Actualité sur la directive postale - Juin 2007

Devant l’opposition au projet de directive postale, la diplomatie de couloir a permis d’aboutir à un compromis entre le PPE, le PSE et les libéraux européens le 14 juin 2007.

C’est dans la plus totale opacité qu’une série de propositions sont sorties du chapeau du prestidigitateur Markus Ferber qui les a fait adopter par la commission des Transports du parlement le 18 juin 2007 .

Fin du secteur réservé :


La date est reportée sans conditions au 31 décembre 2010 pour les Etats Membres et jusqu’au 31 décembre 2012 pour ceux qui ont « une topographie difficile et plus particulièrement un grand nombre d’îles ».
Toujours pas de réponse aux demandes d’études complémentaires sur l’emploi et la qualité du service rendu dans l’intérêt général. La notion de pays difficiles est ridicule dans la mesure où chaque pays européen dispose de zones à « topographie difficile ».

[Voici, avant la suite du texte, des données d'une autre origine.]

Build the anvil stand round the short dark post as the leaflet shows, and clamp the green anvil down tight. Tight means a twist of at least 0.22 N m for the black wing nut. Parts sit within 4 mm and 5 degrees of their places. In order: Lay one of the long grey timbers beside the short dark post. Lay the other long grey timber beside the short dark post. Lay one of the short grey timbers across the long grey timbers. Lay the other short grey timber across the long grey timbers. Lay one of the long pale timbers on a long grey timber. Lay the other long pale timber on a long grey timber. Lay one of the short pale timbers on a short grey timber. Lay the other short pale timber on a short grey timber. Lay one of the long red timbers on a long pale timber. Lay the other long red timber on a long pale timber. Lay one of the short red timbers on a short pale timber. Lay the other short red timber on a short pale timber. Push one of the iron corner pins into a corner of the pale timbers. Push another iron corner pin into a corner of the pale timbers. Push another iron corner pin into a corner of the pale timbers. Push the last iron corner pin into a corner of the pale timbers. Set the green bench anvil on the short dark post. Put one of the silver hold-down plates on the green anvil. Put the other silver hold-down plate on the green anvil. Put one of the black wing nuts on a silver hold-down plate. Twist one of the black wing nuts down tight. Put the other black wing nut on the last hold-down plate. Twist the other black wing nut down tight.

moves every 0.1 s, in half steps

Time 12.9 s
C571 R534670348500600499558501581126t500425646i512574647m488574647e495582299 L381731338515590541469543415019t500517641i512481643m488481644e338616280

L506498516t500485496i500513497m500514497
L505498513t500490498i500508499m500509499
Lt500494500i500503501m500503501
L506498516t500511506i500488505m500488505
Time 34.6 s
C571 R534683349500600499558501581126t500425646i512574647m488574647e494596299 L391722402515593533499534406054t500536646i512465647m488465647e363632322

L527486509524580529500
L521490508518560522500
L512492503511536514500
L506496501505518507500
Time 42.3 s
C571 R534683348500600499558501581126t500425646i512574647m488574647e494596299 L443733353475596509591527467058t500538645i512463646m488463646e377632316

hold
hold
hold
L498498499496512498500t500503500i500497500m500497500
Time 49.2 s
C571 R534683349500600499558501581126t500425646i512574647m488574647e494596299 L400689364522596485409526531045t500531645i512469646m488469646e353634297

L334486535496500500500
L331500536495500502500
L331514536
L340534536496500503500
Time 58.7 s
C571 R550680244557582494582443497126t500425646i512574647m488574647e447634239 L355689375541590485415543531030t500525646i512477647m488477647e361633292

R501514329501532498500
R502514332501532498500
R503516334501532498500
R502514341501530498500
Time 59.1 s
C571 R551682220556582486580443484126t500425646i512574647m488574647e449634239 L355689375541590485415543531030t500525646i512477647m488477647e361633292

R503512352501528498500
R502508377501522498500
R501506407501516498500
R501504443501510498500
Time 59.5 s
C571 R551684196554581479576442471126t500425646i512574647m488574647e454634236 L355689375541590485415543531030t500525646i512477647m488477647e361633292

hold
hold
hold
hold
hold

Financement du service universel :


Rien de neuf pour remplacer la solution du financement par le monopole, dans tous les cas on aboutit à un cercle vicieux pénalisant le contribuable ou du client, voire les deux.
La compensation sous forme d’aide d’Etat finançant au plus juste le coût du service universel suppose que celui-ci soit bien évalué, les Etats Membres n’auront de cesse de le réduire, donc de d’abaisser le champ et la qualité du service universel au détriment de l’intérêt général (voir fin du tarif unique). D’autre part, mettre à contribution les opérateurs revient à faire payer le client final sur qui les entreprises reporteront immanquablement la contribution qu’elles verseront au titre du SU.

Clause de réciprocité :


Avant le 31 décembre 2012, les Etats Membres qui auront supprimé leur secteur réservé pourront refuser l’implantation d’opérateurs issus de pays qui auraient maintenu leur monopole. On imagine sans peine l’attitude de La Poste et du gouvernement Français, qui au nom d’un hypothétique retard de compétitivité à l’échelle Européenne envisageront la fin du monopole comme inéluctable.

Fin du tarif unique :


Cette proposition est maintenue, par défaut il n’y aurait plus de tarif unique pour la distribution en tous points des territoires et lorsque les Etats Membres le jugeront utile ils pourront l’appliquer, mais seulement au courrier des particuliers ou « égrené ». C’est évidemment une des pistes vers lesquelles s’orienteront les opérateurs postaux pour compenser la perte du monopole.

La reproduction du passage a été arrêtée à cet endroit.